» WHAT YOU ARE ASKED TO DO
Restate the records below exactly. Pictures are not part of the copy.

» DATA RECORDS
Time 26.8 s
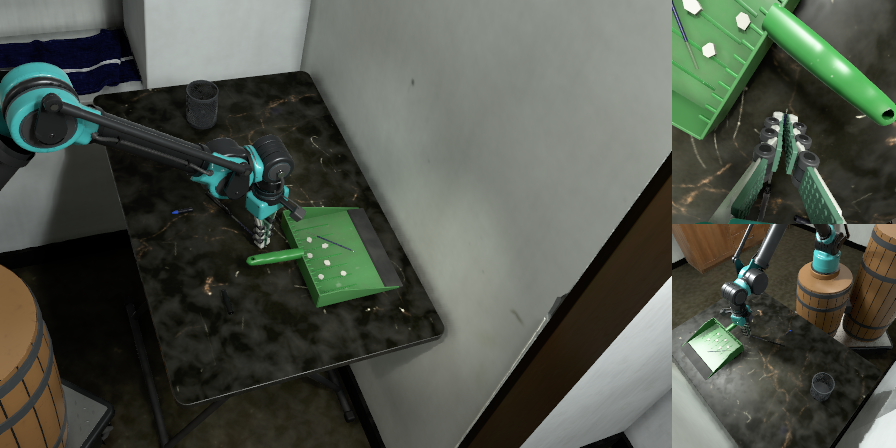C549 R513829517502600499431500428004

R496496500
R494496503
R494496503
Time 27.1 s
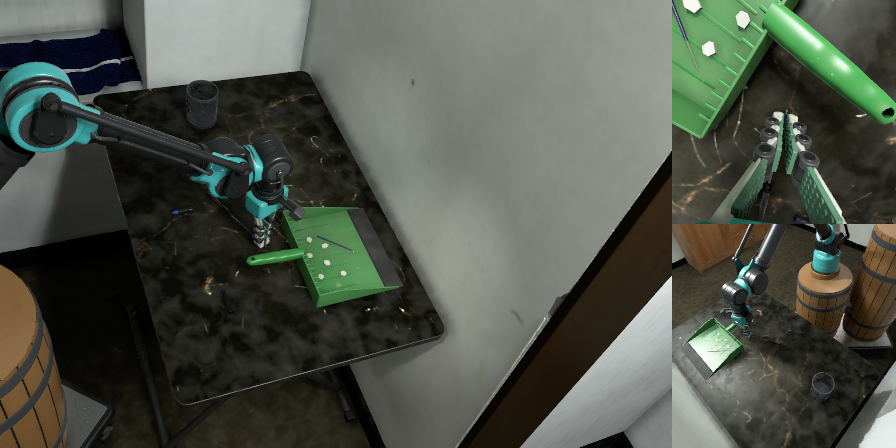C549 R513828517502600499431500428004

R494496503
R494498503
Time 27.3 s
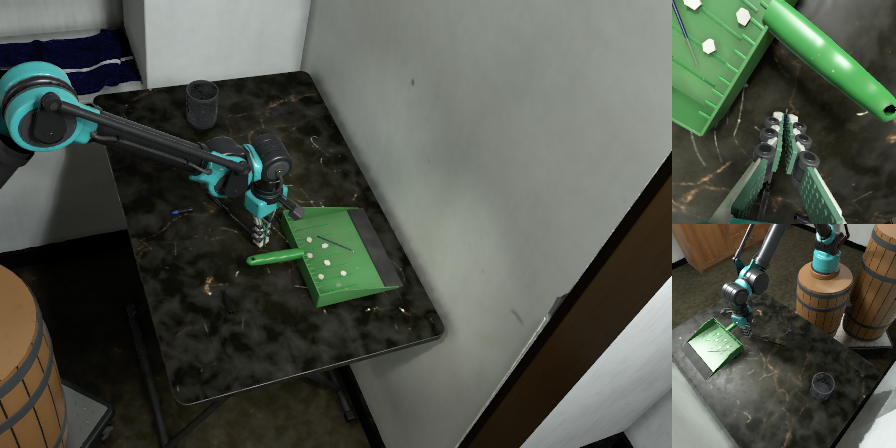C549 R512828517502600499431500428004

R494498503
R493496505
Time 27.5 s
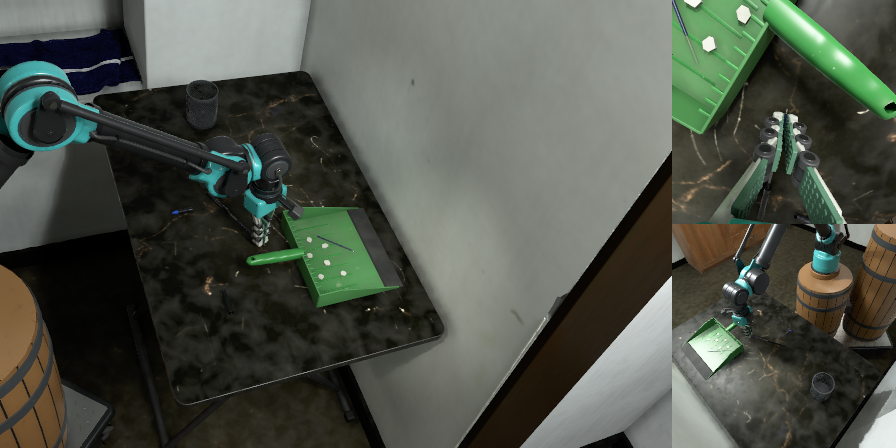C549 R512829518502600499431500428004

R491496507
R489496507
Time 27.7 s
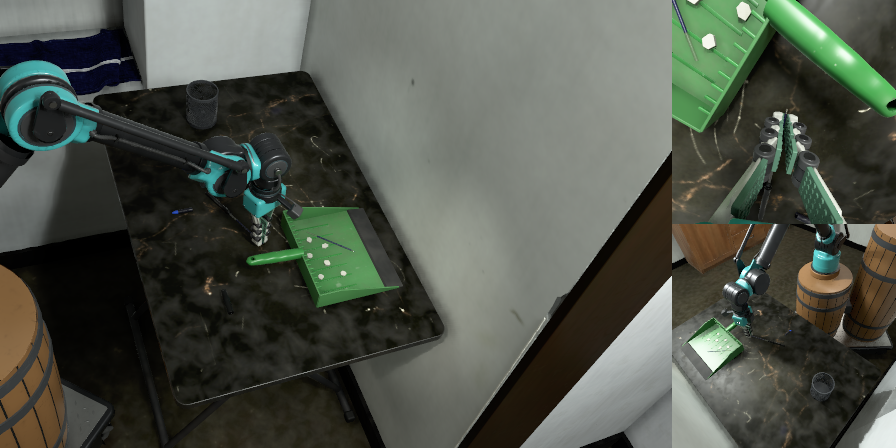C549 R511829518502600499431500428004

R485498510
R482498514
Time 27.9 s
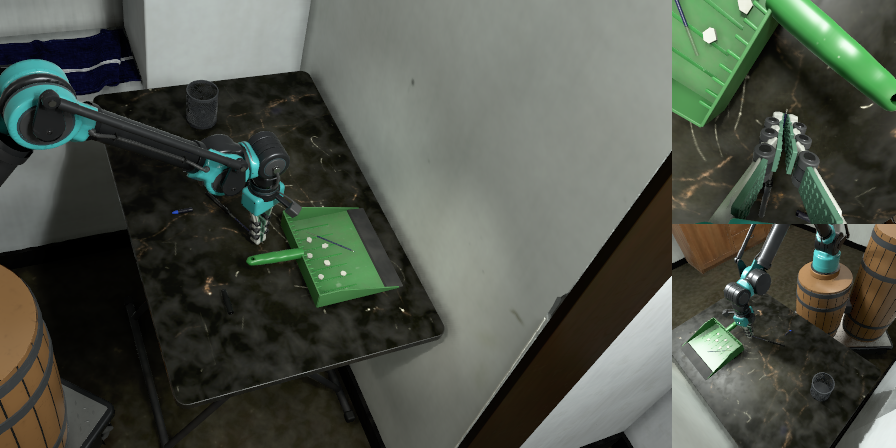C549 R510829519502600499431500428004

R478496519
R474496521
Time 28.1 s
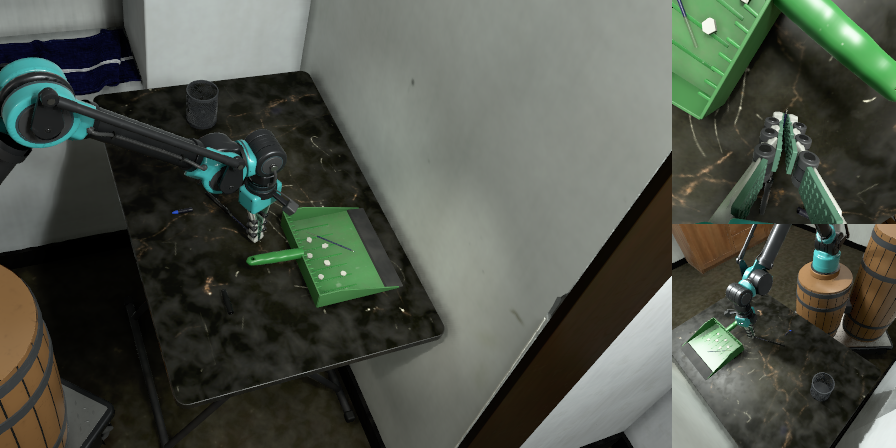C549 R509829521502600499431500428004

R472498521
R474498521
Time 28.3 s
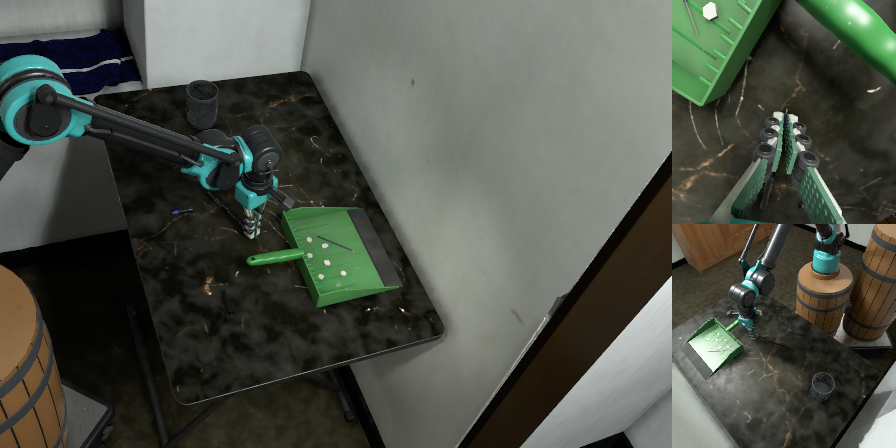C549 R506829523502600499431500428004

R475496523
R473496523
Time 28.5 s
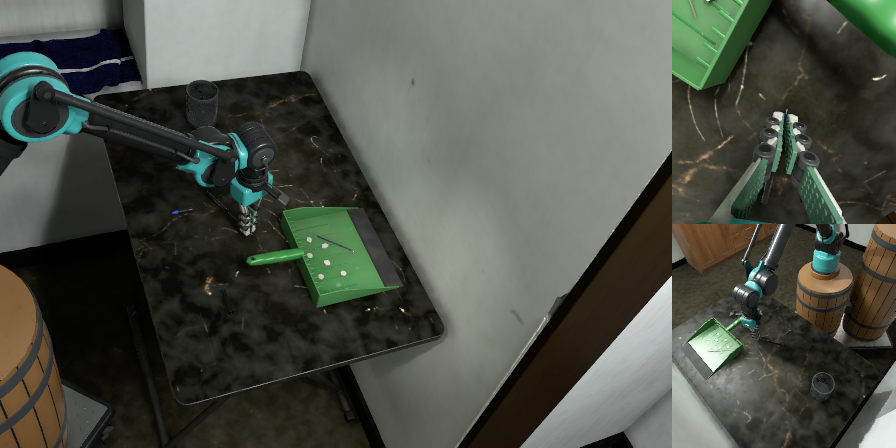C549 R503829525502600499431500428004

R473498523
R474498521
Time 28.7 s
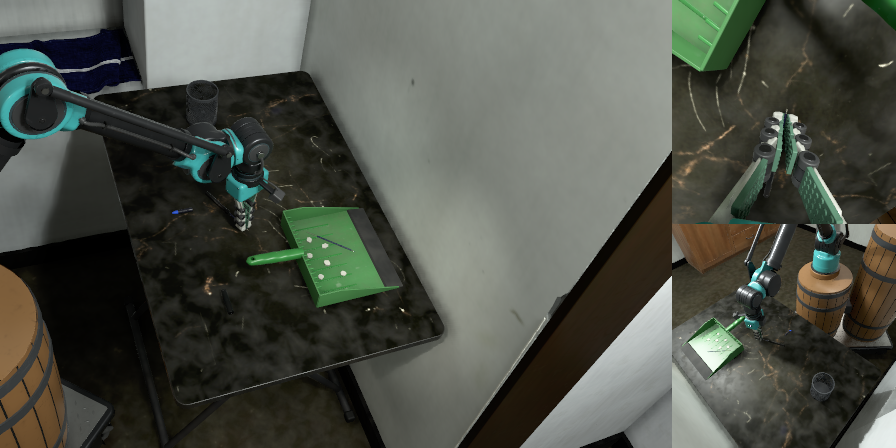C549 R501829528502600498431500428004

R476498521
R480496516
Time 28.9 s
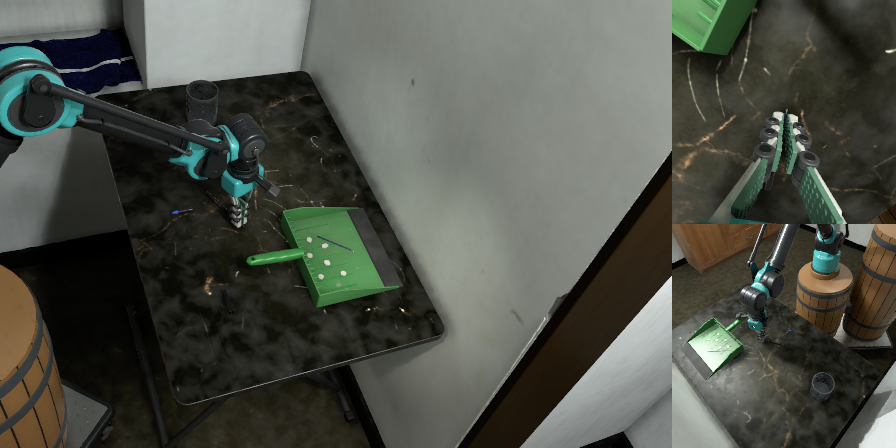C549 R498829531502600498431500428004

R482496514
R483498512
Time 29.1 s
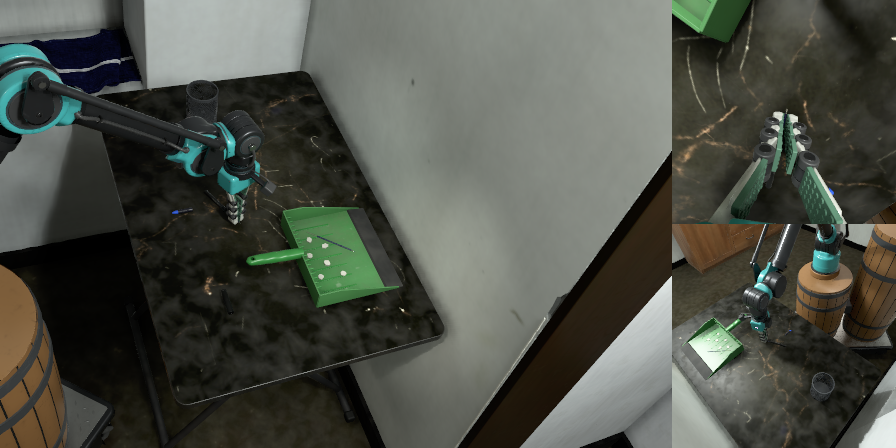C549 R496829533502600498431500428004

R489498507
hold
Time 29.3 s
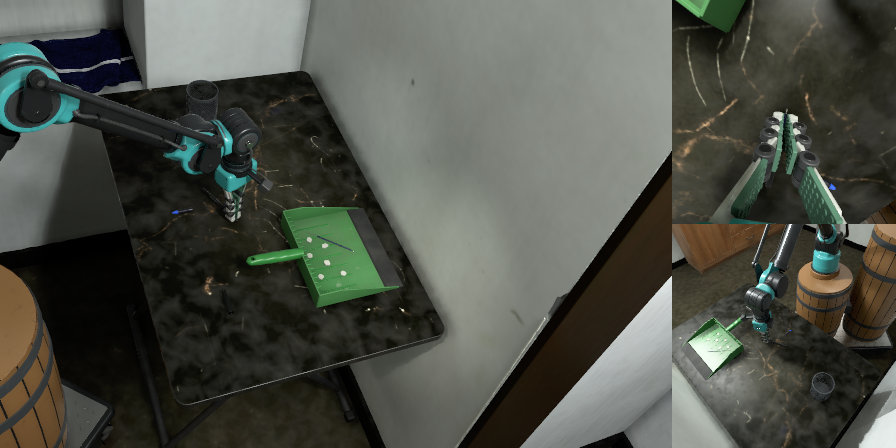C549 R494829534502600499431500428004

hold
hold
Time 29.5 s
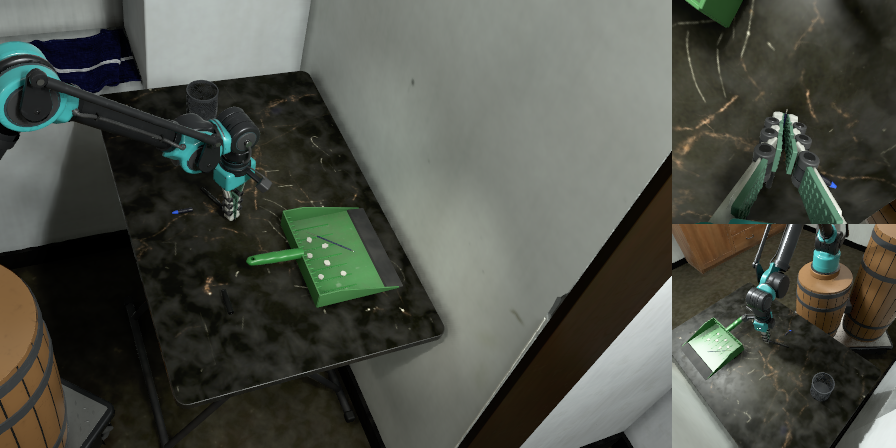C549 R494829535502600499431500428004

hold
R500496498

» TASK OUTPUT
Time 26.8 s
C549 R513829517502600499431500428004

R496496500
R494496503
R494496503
Time 27.1 s
C549 R513828517502600499431500428004

R494496503
R494498503
Time 27.3 s
C549 R512828517502600499431500428004

R494498503
R493496505
Time 27.5 s
C549 R512829518502600499431500428004

R491496507
R489496507
Time 27.7 s
C549 R511829518502600499431500428004

R485498510
R482498514
Time 27.9 s
C549 R510829519502600499431500428004

R478496519
R474496521
Time 28.1 s
C549 R509829521502600499431500428004

R472498521
R474498521
Time 28.3 s
C549 R506829523502600499431500428004

R475496523
R473496523
Time 28.5 s
C549 R503829525502600499431500428004

R473498523
R474498521
Time 28.7 s
C549 R501829528502600498431500428004

R476498521
R480496516
Time 28.9 s
C549 R498829531502600498431500428004

R482496514
R483498512
Time 29.1 s
C549 R496829533502600498431500428004

R489498507
hold
Time 29.3 s
C549 R494829534502600499431500428004

hold
hold
Time 29.5 s
C549 R494829535502600499431500428004

hold
R500496498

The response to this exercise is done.